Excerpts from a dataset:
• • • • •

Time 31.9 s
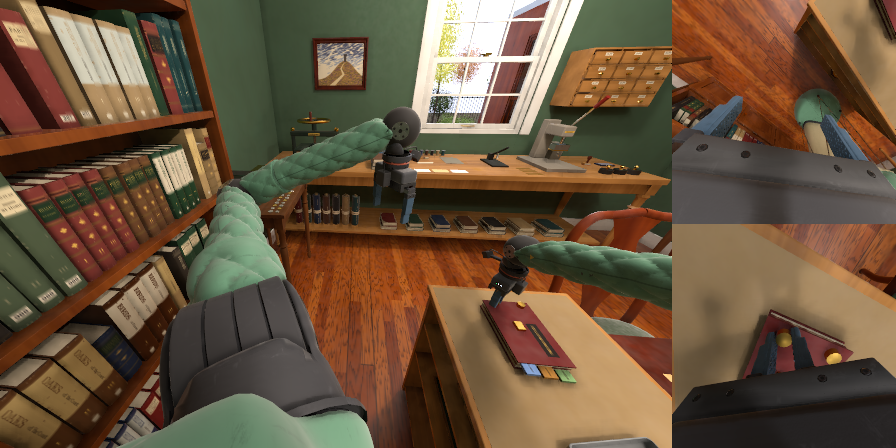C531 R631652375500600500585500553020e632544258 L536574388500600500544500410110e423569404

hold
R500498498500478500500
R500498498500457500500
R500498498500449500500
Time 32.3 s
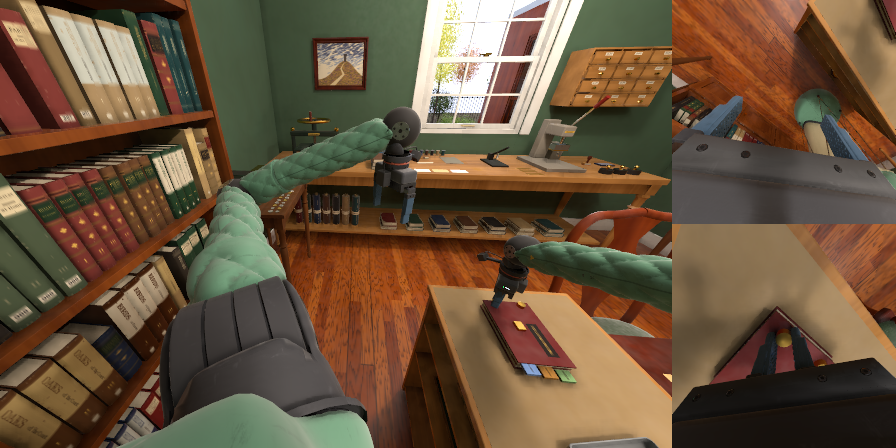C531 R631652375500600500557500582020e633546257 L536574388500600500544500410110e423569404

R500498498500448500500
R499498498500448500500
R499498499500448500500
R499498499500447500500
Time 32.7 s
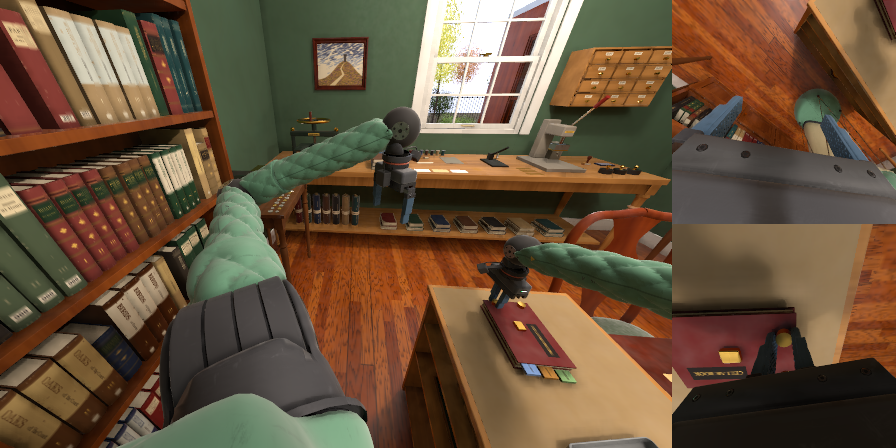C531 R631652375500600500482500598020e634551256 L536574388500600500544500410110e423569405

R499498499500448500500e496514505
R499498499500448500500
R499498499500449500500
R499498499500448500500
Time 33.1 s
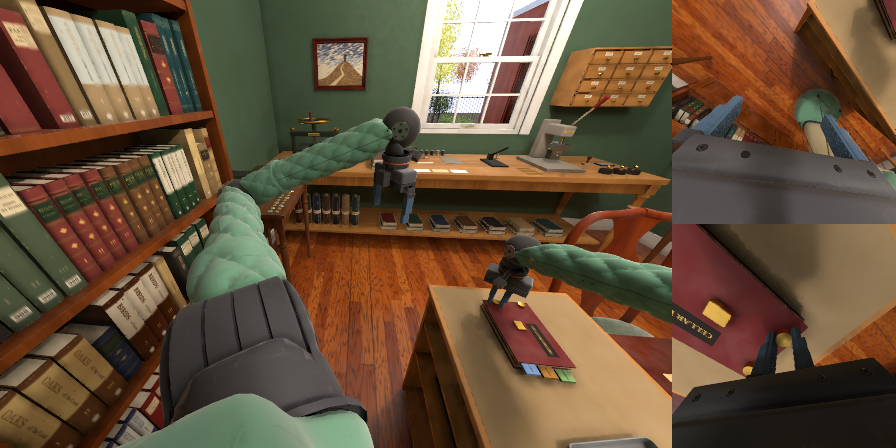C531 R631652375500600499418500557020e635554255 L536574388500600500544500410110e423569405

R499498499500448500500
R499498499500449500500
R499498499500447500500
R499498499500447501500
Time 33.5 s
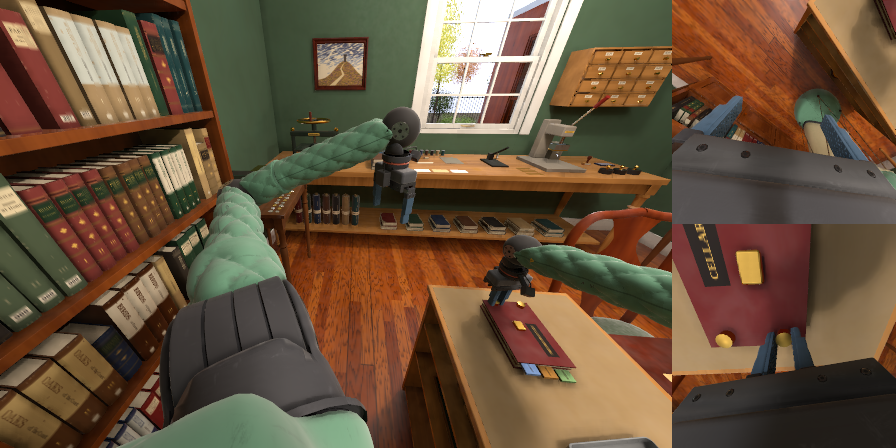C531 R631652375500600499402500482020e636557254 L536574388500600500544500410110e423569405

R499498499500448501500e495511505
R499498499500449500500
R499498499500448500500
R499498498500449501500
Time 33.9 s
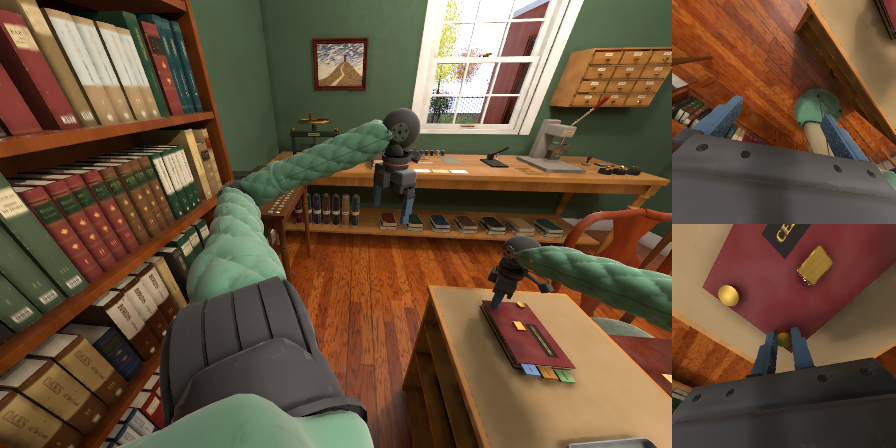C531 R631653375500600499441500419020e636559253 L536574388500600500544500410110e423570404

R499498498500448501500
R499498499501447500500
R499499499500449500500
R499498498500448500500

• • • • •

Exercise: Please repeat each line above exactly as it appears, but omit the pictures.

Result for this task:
Time 31.9 s
C531 R631652375500600500585500553020e632544258 L536574388500600500544500410110e423569404

hold
R500498498500478500500
R500498498500457500500
R500498498500449500500
Time 32.3 s
C531 R631652375500600500557500582020e633546257 L536574388500600500544500410110e423569404

R500498498500448500500
R499498498500448500500
R499498499500448500500
R499498499500447500500
Time 32.7 s
C531 R631652375500600500482500598020e634551256 L536574388500600500544500410110e423569405

R499498499500448500500e496514505
R499498499500448500500
R499498499500449500500
R499498499500448500500
Time 33.1 s
C531 R631652375500600499418500557020e635554255 L536574388500600500544500410110e423569405

R499498499500448500500
R499498499500449500500
R499498499500447500500
R499498499500447501500
Time 33.5 s
C531 R631652375500600499402500482020e636557254 L536574388500600500544500410110e423569405

R499498499500448501500e495511505
R499498499500449500500
R499498499500448500500
R499498498500449501500
Time 33.9 s
C531 R631653375500600499441500419020e636559253 L536574388500600500544500410110e423570404

R499498498500448501500
R499498499501447500500
R499499499500449500500
R499498498500448500500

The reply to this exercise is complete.